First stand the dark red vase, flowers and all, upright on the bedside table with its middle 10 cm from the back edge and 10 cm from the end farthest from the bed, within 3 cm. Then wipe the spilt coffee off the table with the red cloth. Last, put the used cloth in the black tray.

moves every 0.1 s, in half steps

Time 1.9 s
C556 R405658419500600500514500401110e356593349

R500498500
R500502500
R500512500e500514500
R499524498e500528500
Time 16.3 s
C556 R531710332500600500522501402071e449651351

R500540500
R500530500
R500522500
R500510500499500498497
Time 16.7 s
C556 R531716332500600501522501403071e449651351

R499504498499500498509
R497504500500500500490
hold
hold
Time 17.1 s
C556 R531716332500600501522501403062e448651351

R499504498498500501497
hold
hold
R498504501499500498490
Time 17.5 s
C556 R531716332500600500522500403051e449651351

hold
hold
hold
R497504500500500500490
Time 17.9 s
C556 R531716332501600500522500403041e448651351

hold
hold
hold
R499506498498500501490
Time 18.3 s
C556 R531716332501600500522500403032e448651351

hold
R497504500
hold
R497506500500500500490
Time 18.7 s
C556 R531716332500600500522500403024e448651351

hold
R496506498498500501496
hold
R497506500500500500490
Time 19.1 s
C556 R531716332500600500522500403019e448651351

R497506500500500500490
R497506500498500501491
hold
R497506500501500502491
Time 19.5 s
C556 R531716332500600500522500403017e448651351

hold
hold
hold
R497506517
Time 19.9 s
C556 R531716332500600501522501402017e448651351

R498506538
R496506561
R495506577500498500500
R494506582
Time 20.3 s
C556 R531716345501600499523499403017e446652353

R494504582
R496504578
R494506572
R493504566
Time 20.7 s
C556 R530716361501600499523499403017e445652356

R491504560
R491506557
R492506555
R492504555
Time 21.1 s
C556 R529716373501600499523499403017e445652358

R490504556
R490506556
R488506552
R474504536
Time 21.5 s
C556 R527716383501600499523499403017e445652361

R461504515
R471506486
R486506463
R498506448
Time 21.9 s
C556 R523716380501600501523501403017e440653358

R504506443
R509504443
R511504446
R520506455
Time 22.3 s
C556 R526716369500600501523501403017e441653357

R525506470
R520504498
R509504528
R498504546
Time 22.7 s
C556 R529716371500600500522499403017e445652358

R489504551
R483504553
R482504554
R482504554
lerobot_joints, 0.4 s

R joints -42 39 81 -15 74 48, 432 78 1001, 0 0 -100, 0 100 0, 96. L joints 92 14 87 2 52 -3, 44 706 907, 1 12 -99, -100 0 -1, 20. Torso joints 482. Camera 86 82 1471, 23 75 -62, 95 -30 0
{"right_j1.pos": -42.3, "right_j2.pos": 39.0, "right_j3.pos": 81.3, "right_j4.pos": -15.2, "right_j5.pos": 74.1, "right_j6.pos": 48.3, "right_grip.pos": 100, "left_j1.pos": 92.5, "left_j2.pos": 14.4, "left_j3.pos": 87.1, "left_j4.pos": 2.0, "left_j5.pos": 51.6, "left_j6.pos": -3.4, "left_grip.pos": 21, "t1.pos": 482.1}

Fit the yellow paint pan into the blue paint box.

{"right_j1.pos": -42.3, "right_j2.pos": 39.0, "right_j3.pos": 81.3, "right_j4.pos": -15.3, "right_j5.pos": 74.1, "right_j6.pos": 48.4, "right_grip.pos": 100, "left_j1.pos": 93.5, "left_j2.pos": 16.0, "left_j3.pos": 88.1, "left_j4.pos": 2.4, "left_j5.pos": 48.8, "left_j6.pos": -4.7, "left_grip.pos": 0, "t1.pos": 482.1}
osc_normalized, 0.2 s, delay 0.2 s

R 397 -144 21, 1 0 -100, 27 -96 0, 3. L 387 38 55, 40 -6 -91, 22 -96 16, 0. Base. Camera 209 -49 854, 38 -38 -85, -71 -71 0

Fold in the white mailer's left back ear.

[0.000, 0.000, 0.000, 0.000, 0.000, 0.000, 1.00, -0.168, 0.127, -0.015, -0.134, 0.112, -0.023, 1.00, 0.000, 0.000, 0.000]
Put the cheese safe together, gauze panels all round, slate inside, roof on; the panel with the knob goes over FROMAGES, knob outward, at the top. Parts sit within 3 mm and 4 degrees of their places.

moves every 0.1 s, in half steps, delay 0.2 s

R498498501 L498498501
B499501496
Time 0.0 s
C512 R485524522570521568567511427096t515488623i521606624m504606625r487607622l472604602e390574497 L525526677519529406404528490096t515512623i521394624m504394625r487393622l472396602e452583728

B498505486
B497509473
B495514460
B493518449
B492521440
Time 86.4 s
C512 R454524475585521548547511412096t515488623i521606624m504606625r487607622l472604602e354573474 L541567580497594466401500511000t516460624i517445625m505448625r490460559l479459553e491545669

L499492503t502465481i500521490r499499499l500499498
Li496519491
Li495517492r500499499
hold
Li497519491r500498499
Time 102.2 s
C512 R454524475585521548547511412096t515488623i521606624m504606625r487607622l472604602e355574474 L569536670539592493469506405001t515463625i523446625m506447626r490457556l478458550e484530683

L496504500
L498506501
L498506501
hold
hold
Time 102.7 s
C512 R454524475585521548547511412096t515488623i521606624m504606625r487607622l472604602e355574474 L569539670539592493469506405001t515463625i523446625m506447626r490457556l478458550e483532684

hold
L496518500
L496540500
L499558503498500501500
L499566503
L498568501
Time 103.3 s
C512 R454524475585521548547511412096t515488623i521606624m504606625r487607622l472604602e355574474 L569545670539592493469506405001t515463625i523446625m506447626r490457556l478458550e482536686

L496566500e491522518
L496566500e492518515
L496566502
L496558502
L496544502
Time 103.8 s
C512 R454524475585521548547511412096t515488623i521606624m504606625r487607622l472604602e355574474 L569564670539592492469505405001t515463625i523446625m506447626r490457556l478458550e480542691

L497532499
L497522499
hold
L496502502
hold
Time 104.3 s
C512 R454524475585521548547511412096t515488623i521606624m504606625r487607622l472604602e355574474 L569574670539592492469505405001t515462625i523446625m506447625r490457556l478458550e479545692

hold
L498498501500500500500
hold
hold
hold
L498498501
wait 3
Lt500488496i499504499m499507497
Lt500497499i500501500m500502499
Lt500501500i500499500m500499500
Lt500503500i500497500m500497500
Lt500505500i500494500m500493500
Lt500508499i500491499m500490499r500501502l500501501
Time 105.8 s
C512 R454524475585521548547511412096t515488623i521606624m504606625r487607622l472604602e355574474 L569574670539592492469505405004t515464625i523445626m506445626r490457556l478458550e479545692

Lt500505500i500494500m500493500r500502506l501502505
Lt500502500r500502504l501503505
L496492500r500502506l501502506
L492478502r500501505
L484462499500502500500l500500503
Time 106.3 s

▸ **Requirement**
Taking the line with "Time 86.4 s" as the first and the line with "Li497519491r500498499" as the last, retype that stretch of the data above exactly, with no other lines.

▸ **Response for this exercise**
Time 86.4 s
C512 R454524475585521548547511412096t515488623i521606624m504606625r487607622l472604602e354573474 L541567580497594466401500511000t516460624i517445625m505448625r490460559l479459553e491545669

L499492503t502465481i500521490r499499499l500499498
Li496519491
Li495517492r500499499
hold
Li497519491r500498499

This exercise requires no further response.